Wow, it's been too long since we've had a chance to post. Now Paige and I are posting from the comfort of a freaking awesome home in Kerala. Let's get the pictures rolling!

Near the end of the permaculture workshop at Solitude Farm in Auroville, we got to harvest rice. Running around with little hand-held scythes you cut down the rice stalks and collect them into piles. Then, taking great handfuls of rice, you beat the **** out of it against a barrel, loosening the rice grains. Enthusiasm is a must, or at least a little bit of rage to let out. Harvesting a staple crop adds to our farmer street cred, dont'cha think?

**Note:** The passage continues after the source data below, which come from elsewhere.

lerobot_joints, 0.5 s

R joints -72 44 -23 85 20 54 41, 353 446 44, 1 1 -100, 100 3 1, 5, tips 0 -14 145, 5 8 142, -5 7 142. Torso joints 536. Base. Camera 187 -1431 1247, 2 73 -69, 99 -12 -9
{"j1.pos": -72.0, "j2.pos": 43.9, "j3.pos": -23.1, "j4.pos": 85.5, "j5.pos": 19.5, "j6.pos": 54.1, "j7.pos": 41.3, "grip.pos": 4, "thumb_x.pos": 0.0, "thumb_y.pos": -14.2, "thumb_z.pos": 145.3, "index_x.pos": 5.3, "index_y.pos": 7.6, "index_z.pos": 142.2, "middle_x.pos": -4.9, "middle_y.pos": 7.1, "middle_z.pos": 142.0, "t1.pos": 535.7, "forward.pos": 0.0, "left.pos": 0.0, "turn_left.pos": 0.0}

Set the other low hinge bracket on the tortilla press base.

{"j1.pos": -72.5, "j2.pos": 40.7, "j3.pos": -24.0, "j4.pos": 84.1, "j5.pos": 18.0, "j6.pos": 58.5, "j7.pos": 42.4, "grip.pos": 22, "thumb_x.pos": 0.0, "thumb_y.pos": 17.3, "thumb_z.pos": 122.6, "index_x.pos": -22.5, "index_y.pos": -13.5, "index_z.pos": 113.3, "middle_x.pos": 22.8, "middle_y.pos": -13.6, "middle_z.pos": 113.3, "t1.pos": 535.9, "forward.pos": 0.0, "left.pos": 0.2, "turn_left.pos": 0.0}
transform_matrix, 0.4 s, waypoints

The Sunday before we left, we made a day trip to Fertile Farm, run by an old Aussie guy named Johnny. He's been there since basically the start of Auroville in 1972, and has been tinkering there ever since. His constraints (no electricity) lead to quite a lot of creativity. Johnny hosts a potlucks, and he always makes the dosa (fermented rice pancakes) for them. Of course, you need a lot of dosa for a potluck, so he made a dosa mixer powered by a sterling engine. A fire is started, cold water is piped through the engine, and it runs off the difference in temperature.

Last Monday we departed for Kerala on the southwest coast of India. While waiting for the train--in the middle of a city--a cow walked down the platform with no apparent owner, took a moment to browse a trash bin full of empty paper tea cups, then walked on. After arriving in Trivandrum, the capital of Kerala (also the head of the communist government here!), we partook in what seems to be a ritual now: we went to an Indian Coffee House, the best damn breakfast and coffee franchise this side of the Ganges. Jumped up on caffeine, we explored the city. Lots of coconut trees. We went to the natural history museum (admission: 5Rs or 12 cents). Turns out natural history museums are the same everywhere: dead things in jars. They also had a very nice zoo (admission: 10Rs or 25 cents). In the evening, we went to see Avatar--in 3D (admission: 65Rs or $1.50)! It was awesome! Some luxuries are not lost on us.
Having worked our asses off on a farm we decided to go to a beach, a town just north called Varkala. It was a bit touristy, but damn it was pretty. We got a cavernous room in the government guest house--normally for politicians when they travel--for super cheap, then hit the beach. It's separated from all the restaurants and hotels and such by a giant cliff.


An elephant in some dude's yard.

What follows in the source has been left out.